Bu antik özdeyiş zaman ve mekânı aşmakta ve günümüzde de geçerliliğini korumaktadır. Bize, kültürel biçimler farklı olsa da, insanlığın adalet, paylaşım ve iyi yönetim özleminin evrensel olduğunu hatırlatmaktadır. Türk kültüründe “Nerede birlik, orada dirlik” şeklinde ifade edilen kadim anlayış, Çin geleneksel düşüncesindeki “uyum içinde farklılık” kavramıyla benzerlik göstermektedir. Her iki düşünce de farklılıklara saygı gösterirken ortak fayda ve işbirliği arayışının önemini vurgular. Büyük Türk düşünürü Yunus Emre’nin “Gelin tanış olalım, işi kolay kılalım” sözü de iletişim ve anlayışı teşvik ederek, Çin’in “yeryüzündeki herkes kardeştir” anlayışıyla benzer bir düşünceyi dile getirmekte ve her iki kültürün de insan ilişkilerinde uyuma verdiği önemi yansıtmaktadır.

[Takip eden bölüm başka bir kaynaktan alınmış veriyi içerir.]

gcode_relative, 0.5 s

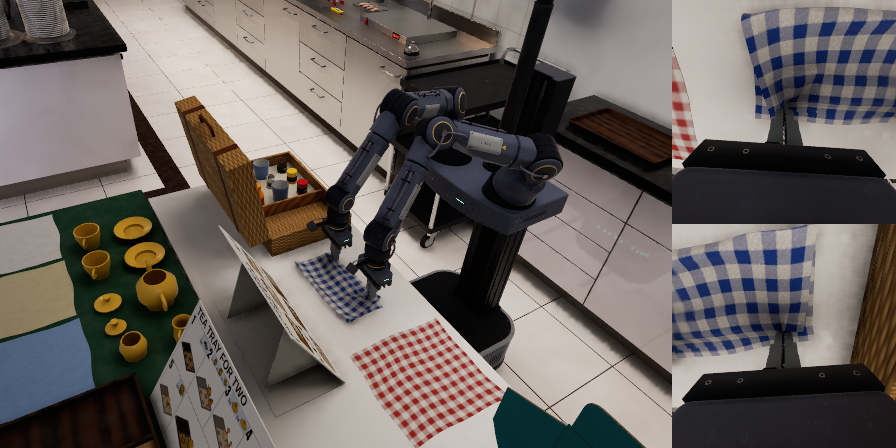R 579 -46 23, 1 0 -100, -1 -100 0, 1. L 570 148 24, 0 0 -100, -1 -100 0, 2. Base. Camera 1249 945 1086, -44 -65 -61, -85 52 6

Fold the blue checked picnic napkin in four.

Günümüz dünyasında, Çin ve Türkiye antik İpek Yolu üzerindeki önemli ülkeler olarak derin tarihsel bağlara ve geniş işbirliği imkânlarına sahiptir. Çin’in porselen sanatı ile Türkiye’nin çini işçiliği, Çin’in kâğıt kesme sanatı ile Türkiye’nin karagöz oyunu, Çin’in ipek işlemeciliği ile Türkiye’nin halı dokumacılığı, bu geleneksel zanaatlar sadece iki ülkenin kültürel hazineleri değil aynı zamanda iki halk arasındaki duygusal bağı güçlendiren köprülerdir. Bu kültürel semboller aracılığıyla gerçekleşen etkileşim ve kaynaşma iki ülkenin geleneksel bilgeliğini daha iyi anlamamızı sağlayabilir.